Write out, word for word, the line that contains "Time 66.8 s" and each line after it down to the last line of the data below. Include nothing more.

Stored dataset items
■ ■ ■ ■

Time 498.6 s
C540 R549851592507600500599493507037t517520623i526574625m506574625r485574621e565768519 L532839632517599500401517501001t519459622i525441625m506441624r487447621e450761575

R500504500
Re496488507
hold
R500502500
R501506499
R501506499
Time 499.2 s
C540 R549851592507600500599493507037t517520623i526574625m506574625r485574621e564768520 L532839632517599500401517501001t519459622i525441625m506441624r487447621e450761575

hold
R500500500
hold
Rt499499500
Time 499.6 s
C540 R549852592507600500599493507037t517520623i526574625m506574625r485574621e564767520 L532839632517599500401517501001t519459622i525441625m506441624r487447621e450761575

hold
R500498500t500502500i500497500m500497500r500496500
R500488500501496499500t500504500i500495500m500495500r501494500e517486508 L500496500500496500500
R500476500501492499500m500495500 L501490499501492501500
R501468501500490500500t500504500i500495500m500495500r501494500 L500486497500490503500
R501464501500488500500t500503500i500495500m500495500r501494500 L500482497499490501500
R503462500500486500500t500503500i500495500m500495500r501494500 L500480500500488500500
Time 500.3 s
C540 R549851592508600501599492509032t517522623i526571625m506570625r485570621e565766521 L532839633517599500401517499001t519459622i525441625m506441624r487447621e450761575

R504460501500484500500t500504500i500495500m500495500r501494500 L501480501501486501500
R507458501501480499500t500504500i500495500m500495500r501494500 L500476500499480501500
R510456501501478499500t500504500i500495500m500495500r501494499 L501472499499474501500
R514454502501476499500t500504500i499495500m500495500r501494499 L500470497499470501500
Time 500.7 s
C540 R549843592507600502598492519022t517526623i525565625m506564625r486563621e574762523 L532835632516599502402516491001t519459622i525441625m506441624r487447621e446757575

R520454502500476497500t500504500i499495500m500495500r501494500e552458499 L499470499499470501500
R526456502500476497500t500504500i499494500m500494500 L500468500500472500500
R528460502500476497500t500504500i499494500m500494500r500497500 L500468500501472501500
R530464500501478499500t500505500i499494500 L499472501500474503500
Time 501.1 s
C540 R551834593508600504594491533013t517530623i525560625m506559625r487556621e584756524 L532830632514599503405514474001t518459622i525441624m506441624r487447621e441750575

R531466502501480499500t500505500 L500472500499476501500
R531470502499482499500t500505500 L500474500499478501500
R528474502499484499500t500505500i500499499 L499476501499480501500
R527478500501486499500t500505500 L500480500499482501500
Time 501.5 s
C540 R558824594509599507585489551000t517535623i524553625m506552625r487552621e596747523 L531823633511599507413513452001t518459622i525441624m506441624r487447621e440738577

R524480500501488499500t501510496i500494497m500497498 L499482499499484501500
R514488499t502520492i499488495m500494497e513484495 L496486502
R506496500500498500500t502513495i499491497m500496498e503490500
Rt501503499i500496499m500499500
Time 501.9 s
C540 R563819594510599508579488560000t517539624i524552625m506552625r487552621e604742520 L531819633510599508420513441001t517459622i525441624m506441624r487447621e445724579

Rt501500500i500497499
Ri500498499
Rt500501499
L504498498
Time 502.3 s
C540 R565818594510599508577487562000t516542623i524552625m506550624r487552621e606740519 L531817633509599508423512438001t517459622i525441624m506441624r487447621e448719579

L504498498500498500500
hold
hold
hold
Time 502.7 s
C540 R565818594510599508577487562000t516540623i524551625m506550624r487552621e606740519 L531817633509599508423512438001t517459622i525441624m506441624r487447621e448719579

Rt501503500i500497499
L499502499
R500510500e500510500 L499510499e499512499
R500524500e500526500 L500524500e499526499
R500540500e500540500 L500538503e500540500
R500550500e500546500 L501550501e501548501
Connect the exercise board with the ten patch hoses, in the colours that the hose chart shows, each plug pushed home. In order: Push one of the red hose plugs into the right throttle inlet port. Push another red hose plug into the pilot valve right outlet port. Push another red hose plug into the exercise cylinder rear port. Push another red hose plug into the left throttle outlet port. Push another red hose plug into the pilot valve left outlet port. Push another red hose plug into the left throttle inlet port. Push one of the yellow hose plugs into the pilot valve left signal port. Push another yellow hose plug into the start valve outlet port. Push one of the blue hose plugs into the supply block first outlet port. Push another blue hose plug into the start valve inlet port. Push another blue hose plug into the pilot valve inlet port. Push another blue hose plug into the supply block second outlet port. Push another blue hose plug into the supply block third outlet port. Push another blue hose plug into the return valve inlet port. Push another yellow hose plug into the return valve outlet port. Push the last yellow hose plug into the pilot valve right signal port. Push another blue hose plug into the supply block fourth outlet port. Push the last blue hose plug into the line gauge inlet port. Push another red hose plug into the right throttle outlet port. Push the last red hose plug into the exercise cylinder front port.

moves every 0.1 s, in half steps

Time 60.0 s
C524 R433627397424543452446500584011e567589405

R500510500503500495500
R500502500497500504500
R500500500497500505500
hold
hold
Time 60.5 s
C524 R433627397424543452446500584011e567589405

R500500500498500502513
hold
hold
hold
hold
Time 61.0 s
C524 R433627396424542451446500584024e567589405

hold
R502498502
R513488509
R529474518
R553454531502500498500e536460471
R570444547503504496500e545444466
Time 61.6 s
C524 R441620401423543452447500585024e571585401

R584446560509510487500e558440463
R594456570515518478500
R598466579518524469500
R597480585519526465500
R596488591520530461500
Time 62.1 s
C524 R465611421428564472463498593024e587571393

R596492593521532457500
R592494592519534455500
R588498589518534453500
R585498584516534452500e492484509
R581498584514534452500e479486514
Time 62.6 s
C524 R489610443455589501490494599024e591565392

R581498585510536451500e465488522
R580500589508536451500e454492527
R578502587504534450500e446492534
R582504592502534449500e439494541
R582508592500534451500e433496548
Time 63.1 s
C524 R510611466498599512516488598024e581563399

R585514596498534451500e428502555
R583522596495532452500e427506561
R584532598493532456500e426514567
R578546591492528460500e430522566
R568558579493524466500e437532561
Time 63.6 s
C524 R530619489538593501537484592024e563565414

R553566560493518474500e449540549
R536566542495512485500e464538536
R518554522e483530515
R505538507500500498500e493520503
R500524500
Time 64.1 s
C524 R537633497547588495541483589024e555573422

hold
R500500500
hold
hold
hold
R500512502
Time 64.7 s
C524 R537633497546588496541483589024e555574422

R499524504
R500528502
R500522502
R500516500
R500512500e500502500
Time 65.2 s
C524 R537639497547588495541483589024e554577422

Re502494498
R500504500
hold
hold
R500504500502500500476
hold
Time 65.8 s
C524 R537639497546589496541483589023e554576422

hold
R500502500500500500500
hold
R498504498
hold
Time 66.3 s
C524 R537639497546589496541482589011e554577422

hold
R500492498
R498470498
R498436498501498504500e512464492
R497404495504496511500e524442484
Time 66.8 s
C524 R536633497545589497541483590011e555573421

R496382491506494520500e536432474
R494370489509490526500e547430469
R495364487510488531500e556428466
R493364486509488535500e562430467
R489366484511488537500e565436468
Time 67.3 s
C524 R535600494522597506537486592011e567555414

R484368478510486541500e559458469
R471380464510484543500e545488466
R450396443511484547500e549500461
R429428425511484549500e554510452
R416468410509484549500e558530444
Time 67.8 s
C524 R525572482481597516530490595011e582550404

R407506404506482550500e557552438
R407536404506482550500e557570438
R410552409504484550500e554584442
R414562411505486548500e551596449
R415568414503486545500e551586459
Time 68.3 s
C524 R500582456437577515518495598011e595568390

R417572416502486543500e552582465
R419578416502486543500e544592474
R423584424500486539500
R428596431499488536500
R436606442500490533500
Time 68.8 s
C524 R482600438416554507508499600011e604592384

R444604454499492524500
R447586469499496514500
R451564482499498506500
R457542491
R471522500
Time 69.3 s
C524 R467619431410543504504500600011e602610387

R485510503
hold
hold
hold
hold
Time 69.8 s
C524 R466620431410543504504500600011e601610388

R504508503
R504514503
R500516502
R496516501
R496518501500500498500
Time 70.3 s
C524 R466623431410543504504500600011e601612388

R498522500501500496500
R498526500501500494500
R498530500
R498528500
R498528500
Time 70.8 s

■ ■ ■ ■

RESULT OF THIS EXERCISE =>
Time 66.8 s
C524 R536633497545589497541483590011e555573421

R496382491506494520500e536432474
R494370489509490526500e547430469
R495364487510488531500e556428466
R493364486509488535500e562430467
R489366484511488537500e565436468
Time 67.3 s
C524 R535600494522597506537486592011e567555414

R484368478510486541500e559458469
R471380464510484543500e545488466
R450396443511484547500e549500461
R429428425511484549500e554510452
R416468410509484549500e558530444
Time 67.8 s
C524 R525572482481597516530490595011e582550404

R407506404506482550500e557552438
R407536404506482550500e557570438
R410552409504484550500e554584442
R414562411505486548500e551596449
R415568414503486545500e551586459
Time 68.3 s
C524 R500582456437577515518495598011e595568390

R417572416502486543500e552582465
R419578416502486543500e544592474
R423584424500486539500
R428596431499488536500
R436606442500490533500
Time 68.8 s
C524 R482600438416554507508499600011e604592384

R444604454499492524500
R447586469499496514500
R451564482499498506500
R457542491
R471522500
Time 69.3 s
C524 R467619431410543504504500600011e602610387

R485510503
hold
hold
hold
hold
Time 69.8 s
C524 R466620431410543504504500600011e601610388

R504508503
R504514503
R500516502
R496516501
R496518501500500498500
Time 70.3 s
C524 R466623431410543504504500600011e601612388

R498522500501500496500
R498526500501500494500
R498530500
R498528500
R498528500
Time 70.8 s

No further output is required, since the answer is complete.